Transition-based parser for Abstract Meaning Representation (AMR) in Pytorch. The code includes two fundamental components.
-
A State machine and oracle transforming the sequence-to-graph task into a sequence-to-sequence problem. This follows the AMR oracles in (Ballesteros and Al-Onaizan 2017) with improvements from (Naseem et al 2019) and (Fernandez Astudillo et al 2020)
-
The stack-Transformer (Fernandez Astudillo et al 2020). A sequence to sequence model that also encodes stack and buffer state of the parser into its attention heads. It is also used in our works in self-learning (Lee et al 2020) and multi-linguality (Sheth et al 2021) in AMR.
Current version is 0.3.3
and yields 80.5
Smatch on the AMR2.0 test-set using the default stack-Transformer configuration.
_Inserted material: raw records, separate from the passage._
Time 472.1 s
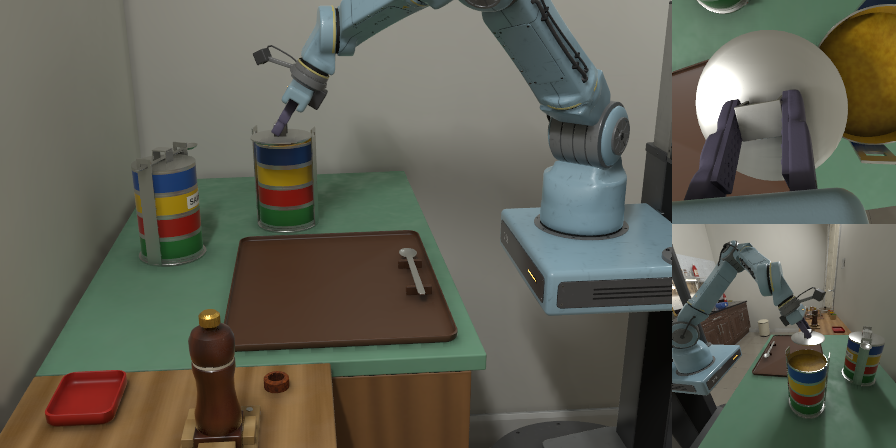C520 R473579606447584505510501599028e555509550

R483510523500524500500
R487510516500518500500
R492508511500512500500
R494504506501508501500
Aside from listed contributors, the initial commit was developed by Miguel Ballesteros and Austin Blodgett while at IBM.
Clone the repository
git clone git@github.ibm.com:mnlp/transition-amr-parser.git
cd transition-amr-parser
The code has been tested on Python 3.6.9+
. We use a script to activate
conda/pyenv and virtual environments. If you prefer to handle this yourself
just create an empty file (the training scripts will assume it exists in any
case).
touch set_environment.sh
Then for pip
only install do
. set_environment.sh
pip install -r scripts/stack-transformer/requirements.txt
bash scripts/download_and_patch_fairseq.sh
pip install --no-deps --editable fairseq-stack-transformer
pip install --editable .
Alternatively for a conda
install do
. set_environment.sh
conda env update -f scripts/stack-transformer/environment.yml
pip install spacy==2.2.3 smatch==1.0.4 ipdb
bash scripts/download_and_patch_fairseq.sh
pip install --no-deps --editable fairseq-stack-transformer
pip install --editable .
If you are installing in PowerPCs, you will have to use the conda option. Also spacy has to be installed with conda instead of pip (2.2.3 version will not be available, which affects the lematizer behaviour)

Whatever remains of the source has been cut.